Friday, June 11, 2010

Handling configuration in Enterprise environments

Have you ever faced the problem of handling a complicated configuration in an Enterprise environment where there are dozens of components interacting (databases, web services, FTP sites, queues, etc)?

Mix this with automated deployment and some deployment environments (integration, QA, staging, production) and you have a complex problem to solve. A wrong solution could undermine your whole architecture, making deployment chaotic and untestable.

We've faced this situation and we've come up with what I believe is a nice solution. Let's state our requirements, which is always a good exercise when solving a problem:

R1- Automatic deployment
We need our solution not to interfere with automatic deployment.

To me, this means to keep code and configuration separated. I don't want a super-complex deployment script which must handle deployment in every environment. I also don't want to include all my environment's passwords in this deployment script.

R2- Ease of use and maintenance for system administrators
Our solution must be easy to use and maintain for system administrators. It must be very easy for administrators to create and maintain configuration for each environment and to track changes done to the configuration.

R3- Robustness
I want all the applications to share the same configuration, specially in our environment, where several applications interact with the same databases/web services/etc. It must be impossible for application A to point to a database Db_staging while application B points to Db_integration. They must always point to the same database.

R4- Flexibility
At least in our case, the staging/QA/integration environments are far from being identical to our production environment, mainly due to infrastructure expenses: we have 10+ servers in production and we only have 2 servers per environment. We can not afford to have 10+ servers per environment.

Besides, you never know what a developer will need in order to test the application in their boxes.

So, our solution must allow a great deal of flexibility, assuming nothing about the different environments.

R5- Ease of use for developers
It must be very easy for developers to get the configuration values and to tamper with them in their development environments.

R6- Security
Finally, for us, it was very important to have one single database user per application. But this could be a very particular requirement.

The (simplified) solution
S1- Global configuration file: create a file (or files) that contain all your configuration resources (connection strings to databases, ftp connection details, urls to web services, etc).

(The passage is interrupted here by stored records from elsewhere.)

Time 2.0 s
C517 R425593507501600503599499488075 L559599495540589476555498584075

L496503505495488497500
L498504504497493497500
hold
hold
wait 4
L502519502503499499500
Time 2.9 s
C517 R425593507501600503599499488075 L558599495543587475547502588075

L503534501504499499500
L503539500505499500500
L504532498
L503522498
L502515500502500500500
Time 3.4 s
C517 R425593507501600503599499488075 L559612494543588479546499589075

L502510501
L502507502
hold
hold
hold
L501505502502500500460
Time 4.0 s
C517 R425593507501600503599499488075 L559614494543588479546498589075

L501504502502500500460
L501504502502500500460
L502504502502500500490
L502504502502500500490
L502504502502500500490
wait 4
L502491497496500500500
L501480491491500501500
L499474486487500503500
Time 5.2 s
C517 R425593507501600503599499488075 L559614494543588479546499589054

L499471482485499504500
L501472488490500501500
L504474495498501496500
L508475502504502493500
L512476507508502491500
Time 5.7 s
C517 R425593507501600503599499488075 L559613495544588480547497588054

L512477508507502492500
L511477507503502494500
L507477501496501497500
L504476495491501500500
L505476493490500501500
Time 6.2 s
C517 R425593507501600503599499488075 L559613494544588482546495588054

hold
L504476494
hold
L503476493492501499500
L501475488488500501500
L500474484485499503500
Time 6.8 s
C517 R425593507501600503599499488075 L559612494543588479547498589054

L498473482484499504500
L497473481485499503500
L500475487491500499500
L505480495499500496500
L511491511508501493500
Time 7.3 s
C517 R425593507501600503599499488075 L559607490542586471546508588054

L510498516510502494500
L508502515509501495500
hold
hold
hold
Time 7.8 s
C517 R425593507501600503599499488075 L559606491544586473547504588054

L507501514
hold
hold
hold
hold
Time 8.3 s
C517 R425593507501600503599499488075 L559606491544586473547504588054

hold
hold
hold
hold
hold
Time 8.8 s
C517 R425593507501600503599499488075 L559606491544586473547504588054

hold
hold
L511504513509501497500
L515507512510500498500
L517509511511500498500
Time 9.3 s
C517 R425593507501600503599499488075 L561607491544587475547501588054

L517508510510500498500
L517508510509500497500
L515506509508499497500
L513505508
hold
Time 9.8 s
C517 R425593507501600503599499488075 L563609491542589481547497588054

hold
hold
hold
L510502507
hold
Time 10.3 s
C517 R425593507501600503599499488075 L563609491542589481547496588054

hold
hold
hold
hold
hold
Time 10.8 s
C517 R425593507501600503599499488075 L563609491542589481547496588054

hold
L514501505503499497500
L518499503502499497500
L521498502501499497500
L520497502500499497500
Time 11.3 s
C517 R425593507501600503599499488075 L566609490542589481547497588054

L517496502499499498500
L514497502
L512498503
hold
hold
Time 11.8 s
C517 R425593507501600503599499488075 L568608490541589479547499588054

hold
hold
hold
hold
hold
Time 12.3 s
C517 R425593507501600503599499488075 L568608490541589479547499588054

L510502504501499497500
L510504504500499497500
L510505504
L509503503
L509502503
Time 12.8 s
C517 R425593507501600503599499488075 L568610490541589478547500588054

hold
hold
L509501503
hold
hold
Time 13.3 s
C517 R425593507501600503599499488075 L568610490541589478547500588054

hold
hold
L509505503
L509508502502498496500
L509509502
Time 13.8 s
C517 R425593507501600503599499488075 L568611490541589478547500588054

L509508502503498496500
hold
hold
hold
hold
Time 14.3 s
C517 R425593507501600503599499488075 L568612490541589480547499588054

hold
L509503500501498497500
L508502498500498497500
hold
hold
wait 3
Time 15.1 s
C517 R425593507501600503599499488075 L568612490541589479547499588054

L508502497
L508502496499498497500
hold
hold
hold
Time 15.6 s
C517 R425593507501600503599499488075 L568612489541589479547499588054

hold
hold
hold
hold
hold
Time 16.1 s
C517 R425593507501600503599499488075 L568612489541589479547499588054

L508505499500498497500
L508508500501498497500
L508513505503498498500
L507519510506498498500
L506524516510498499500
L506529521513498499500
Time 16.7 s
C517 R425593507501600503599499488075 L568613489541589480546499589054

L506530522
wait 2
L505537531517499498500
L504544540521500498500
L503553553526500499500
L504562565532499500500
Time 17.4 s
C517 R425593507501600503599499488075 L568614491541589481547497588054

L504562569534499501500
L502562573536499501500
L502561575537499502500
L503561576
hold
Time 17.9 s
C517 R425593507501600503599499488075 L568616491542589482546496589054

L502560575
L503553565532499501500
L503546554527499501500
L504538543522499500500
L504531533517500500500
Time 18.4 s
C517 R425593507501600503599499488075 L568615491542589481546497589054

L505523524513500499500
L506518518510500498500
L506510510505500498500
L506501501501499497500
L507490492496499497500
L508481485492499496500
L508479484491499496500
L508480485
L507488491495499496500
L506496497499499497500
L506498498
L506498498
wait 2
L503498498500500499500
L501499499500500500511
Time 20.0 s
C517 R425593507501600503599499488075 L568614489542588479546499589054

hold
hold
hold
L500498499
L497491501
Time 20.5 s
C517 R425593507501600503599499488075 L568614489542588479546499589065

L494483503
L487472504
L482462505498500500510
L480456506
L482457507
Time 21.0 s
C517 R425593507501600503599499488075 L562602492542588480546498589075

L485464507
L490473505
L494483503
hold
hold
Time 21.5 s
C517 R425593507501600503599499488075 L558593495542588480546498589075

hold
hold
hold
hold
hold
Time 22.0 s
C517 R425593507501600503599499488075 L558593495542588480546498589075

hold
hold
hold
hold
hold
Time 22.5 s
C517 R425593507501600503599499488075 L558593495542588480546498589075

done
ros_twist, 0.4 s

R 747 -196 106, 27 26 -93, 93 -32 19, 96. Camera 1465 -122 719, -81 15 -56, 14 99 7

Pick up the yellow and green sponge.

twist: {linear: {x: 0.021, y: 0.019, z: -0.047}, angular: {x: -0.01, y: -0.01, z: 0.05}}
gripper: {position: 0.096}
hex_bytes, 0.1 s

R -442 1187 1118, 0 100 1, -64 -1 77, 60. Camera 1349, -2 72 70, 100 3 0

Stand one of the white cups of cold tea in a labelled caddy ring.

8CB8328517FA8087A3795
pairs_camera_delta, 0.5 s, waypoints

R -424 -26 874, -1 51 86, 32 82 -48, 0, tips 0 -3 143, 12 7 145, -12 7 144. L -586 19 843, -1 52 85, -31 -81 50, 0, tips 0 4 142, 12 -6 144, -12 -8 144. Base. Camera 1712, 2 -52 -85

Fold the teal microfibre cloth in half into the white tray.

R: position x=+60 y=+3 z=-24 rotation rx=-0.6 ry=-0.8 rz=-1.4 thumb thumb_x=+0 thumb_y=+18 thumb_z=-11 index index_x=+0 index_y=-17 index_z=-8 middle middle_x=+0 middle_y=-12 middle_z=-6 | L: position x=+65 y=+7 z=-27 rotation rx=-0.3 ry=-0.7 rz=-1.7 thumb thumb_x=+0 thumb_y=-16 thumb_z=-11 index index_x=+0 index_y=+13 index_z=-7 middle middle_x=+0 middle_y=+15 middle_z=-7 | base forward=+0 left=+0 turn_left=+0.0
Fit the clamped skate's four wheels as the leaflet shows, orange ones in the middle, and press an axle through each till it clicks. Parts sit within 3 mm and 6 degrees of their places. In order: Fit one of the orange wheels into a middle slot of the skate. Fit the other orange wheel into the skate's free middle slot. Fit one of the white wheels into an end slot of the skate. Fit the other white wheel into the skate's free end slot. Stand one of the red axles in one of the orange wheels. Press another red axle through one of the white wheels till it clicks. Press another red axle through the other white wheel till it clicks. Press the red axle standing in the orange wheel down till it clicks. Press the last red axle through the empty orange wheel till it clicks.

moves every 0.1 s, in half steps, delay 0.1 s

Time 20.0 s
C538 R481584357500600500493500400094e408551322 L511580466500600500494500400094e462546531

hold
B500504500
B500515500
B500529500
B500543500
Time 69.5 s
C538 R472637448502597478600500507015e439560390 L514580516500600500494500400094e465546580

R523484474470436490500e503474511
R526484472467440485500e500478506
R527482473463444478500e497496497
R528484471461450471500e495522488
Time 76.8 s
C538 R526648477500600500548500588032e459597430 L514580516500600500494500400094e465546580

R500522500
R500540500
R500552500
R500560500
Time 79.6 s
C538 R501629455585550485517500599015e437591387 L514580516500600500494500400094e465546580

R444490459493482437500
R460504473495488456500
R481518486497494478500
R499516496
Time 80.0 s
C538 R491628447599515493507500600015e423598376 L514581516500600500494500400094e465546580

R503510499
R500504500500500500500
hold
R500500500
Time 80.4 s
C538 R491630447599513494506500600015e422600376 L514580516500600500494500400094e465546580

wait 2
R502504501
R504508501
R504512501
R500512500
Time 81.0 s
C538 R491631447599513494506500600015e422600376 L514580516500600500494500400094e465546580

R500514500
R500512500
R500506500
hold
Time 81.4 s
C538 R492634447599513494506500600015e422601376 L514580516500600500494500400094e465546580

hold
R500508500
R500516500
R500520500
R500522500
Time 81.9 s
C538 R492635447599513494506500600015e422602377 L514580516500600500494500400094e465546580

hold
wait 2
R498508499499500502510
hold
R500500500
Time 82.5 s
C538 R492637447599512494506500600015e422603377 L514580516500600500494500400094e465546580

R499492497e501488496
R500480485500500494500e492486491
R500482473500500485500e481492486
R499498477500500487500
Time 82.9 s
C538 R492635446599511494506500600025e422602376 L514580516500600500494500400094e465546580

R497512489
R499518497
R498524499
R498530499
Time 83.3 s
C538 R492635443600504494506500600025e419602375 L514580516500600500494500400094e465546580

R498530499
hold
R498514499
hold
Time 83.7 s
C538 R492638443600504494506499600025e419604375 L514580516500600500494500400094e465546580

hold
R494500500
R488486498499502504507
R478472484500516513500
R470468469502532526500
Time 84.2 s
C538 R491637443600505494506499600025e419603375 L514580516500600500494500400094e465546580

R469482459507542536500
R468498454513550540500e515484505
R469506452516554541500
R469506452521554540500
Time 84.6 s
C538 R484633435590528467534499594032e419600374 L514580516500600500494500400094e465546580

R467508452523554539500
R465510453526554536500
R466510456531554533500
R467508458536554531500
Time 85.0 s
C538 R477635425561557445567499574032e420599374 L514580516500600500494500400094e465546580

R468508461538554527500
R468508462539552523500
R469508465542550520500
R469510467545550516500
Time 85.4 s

We choose an XML file with key/values:

<add name="MyDB1" value="Data Source=stagingSQL;Initial Catalog=MyDB;User ID=user;Password=pass"/>

S2- Create a copy of this file per environment, and put it under version control so that you can check for modifications.

S3- Create a project in your CI server that deploys this configuration file(s) to the right servers when a change is detected.

So far we have handled requirements:
R1- We have automatic deployment of the configuration because it is a simple plain-text file under version control that is automatically deployed by our CI server (or any other mechanism you prefer).

R2- System administrators only have to commit changes to the configuration files in the right branch in order to modify an envinroment's configuration.

R3- There isn't a configuration file per application but a single "source of truth": the global.config file. There is no way you can get two different values for the same key.

R4- There are no limits to what you can place in a text file. The only requirement is that the keys are the same for all the files, otherwise the applications won't find the resources they are asking for. That should be flexible enough and some naming conventions can make it simple.

R5- Build an API to access the configuration values. Make it very transparent to users. Our client calls look like this: Environment.Current.GetDbConnectionString("MyKey"), which is very similar to AppSettings.ConnectionStrings["MyKey"].

R6- Using a very simple template for the values you can make your API to automatically handle this kind of security:

  • Have a users.config file where you have ApplicationIds -> User/Password.
  • Make your API request the running application to provide its ApplicationId before the application can access any configuration values: Environment.Initialize("MyAppId"); Any call to Environment.Current should fail if no ApplicationId has been provided.
  • Make your connection strings look like this:
    <add name="MyDB1" value="Data Source=stagingSQL;Initial Catalog=MyDB;User ID={user};Password={password}"/>
  • Finally, make your GetDbConnectionString load the ConnectionString, the ApplicationId -> User/Password values, and replace the placeholders with the actual values.
We have found this approach to be a very nice solution. Hope it helps you find your own, or you can use this one as it is.